- Born: September 18, 1962 (age 63) New York City, US
- Education: Brown University (BA)
- Occupation: Theatre director
- Employer: Hartford Stage
- Predecessor: Darko Tresnjak
- Awards: OBIE Award
- Website: meliabensussen.com

= Melia Bensussen =

American theatre director

Melia Bensussen (born September 18, 1962) is an American theatre director and producer who has been artistic director of the Hartford Stage since 2019. She is also the Artistic Director of the National Playwrights Conference at the Eugene O'neill Theater Center. She won an OBIE Award for Outstanding Direction for Turn of the Screw in 1999 and is Professor of Performing Arts at Emerson College.

== Biography ==
Born in New York City of Jewish heritage and raised in Mexico City and San Diego, California, Bensussen is a graduate of La Jolla High School and of Brown University, where she received a Bachelor of Arts degree in theatre and comparative literature. She studied Yiddish theatre on a fellowship to Israel and taught English in Japan before returning to New York City to work as a translator and actor. Her first professional job was at the Hartford Stage, assisting the director Emily Mann (director) as a fellow of The Drama League Directors' Project in a production of A Doll's House featuring Mark Lamos in 1986. Fluent in Spanish, she directed for the Puerto Rican Traveling Theater and served as associate director for the Festival Latino at The Public Theater. Her edition of the Langston Hughes translation of Federico García Lorca's Blood Wedding is in its ninth printing by Theatre Communications Group. Bensussen won an OBIE Award for directing Turn of the Screw in 1999.

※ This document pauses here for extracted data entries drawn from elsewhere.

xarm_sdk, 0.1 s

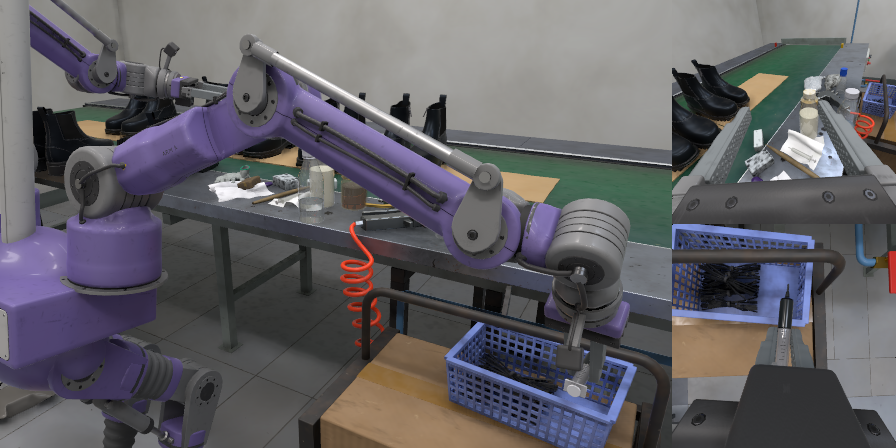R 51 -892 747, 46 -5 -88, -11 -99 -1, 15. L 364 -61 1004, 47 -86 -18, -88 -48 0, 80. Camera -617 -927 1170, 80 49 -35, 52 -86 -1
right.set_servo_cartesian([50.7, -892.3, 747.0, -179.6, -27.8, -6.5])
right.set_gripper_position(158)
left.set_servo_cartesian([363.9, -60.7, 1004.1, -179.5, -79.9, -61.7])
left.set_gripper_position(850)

In 2000, Emerson College hired Bensussen as producing director of Emerson Stage and as professor of performing arts. She chaired the department from 2008 to 2018 and is a full professor. Bensussen has directed theatrical productions at Huntington Theatre, Merrimack Repertory Theatre, Baltimore Center Stage, Hartford Stage, Oregon Shakespeare Festival, La Jolla Playhouse, Shakespeare in the Park, MCC Theater, Primary Stages, Long Wharf Theatre, Actors Theatre of Louisville, People's Light and Theatre Company, San Jose Repertory Theatre, Eugene O'Neill Theater Center, and other venues. She has twice received Directing Awards from the Princess Grace Foundation-USA along with their top honor, the Statuette Award (for Sustained Excellence in Directing). She serves on the executive board of the Stage Directors and Choreographers Society and chairs the Arts Advisory Board for the Princess Grace Foundation.

In January 2019, she was selected to succeed Darko Tresnjak as artistic director of the Hartford Stage. She became the Stage's sixth artistic director and first woman to lead the artistic side of the house. She started in June 2019. The board of directors admired her "passion for reinterpreting classics and directing new plays, her broad and extensive experience at regional theatres across the country, her well-honed skill set as an artistic administrator in academia, and her commitment to advancing the theatre's community engagement initiatives and education programs."

== Personal life ==
Bensussen is married to Charles Epstein, a geneticist. The couple have two children, Jeremy and Ilana.